Religion excuses bigotry ?
by Tip O'Neill on Nov. 22, 2011, under Atheism, Bigotry, Catholic, Christian, GLBT, santorumOne of the remaining socially acceptable expressions of bigotry in the US is anti-gay bigotry, although much progress has been made in recent years due to the efforts of advocacy groups such as GLAAD.
I think this has it’s roots in the fact that as a nation we don’t take seperation of church and state seriously, and never have. It has always been “God and Country”, from the time that the Battle Hymn of the Republic vied with God Save the South to see which side God liked the most.
In the past this has resulted in considerable social strife – from anti-Catholic riots to institutional anti-semitism to McCarthyite purges. The excesses of Nazis sensitized us to the dangers of anti-semitism and the McCarthy era sensitized us to the overreaching of triumphant christianity. By the time of the election of a Catholic president and the civil rights movement we seemed to be entering and era that kept state endorsed religious doctrine in it’s place.
The Catholic church, however, is not native but is run by a foreign power and was not affected by American public opinion.
Its battle against birth control and determination to secure government funding of its’ schools and charities continued unabated. American Catholics may not have agreed – and even may have used birth control themselves – but that didn’t matter because the Bishops run the show.

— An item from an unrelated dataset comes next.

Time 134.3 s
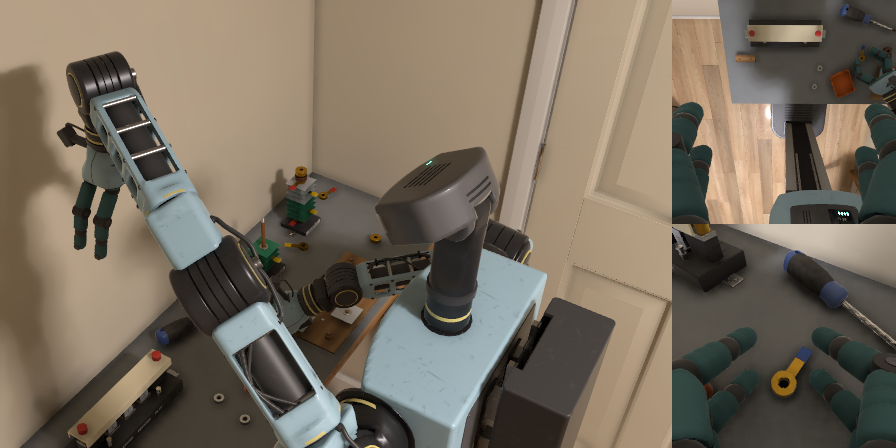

When the Catholic church expanded it’s battle against birth control to a battle against abortion and got a strong emotional reaction from its flock, Jerry Falwell and the Christian Coalition noticed. Abortion rapidly became a rallying cry of Protestant denominations too. They had a winner.
And the burgeoning gay rights movement ran smack dab into this confluence of church and state and Anita Bryant. Today opposition to gay rights is a “religious” legal issue for American christianity, right alongside abortion.
But this time they don’t have a winner.
Yet the idea that God trumps Country is strong in the American DNA, and remains the major obstacle for GLBTs achieving equality. Followers of the anti-gay religions still have sympathy for subtle expressions of bigotry even though they consider themselves personally liberal and free of bigotry, as long as the expression of bigotry is couched in terms of religion.
Here’s an example I saw this morning, discussing military “chaplains”:
A new moral difficulty for some chaplains occurred in September when the Army repealed its “Don’t ask, don’t tell” policy on homosexuals.
“For those whose faith says homosexuality is a sin, it poses a huge problem,” Macauley says. “Are they now required to deny a tenet of their faith? Part of their role in the military is to teach – to provide a source of faith for soldiers. What happens if they teach that homosexuality is a sin? What happens when a gay couple seeks counseling?”
It is a requirement of the job of a military chaplain to provide support to ALL of their troops and to put aside any doctrinal teachings of their particular denomination.
It is true that this requirement is burdensome to some chaplains. Lt. Gordon Klingenschmit has achieved great notoriety claiming that his religious beliefs are being suppressed by the military because they won’t let him preach to Jewish soldiers that they must accept Jesus or burn in hell.
Few of us have sympathy for Lt. Klingenschmit if he insists on preaching that Jews go to hell in his official governmental capacity – but it is amazing how many have sympathy for Chaplain Macauley who wants to preach that gays go to hell.
That’s what happens when you mix religion and government.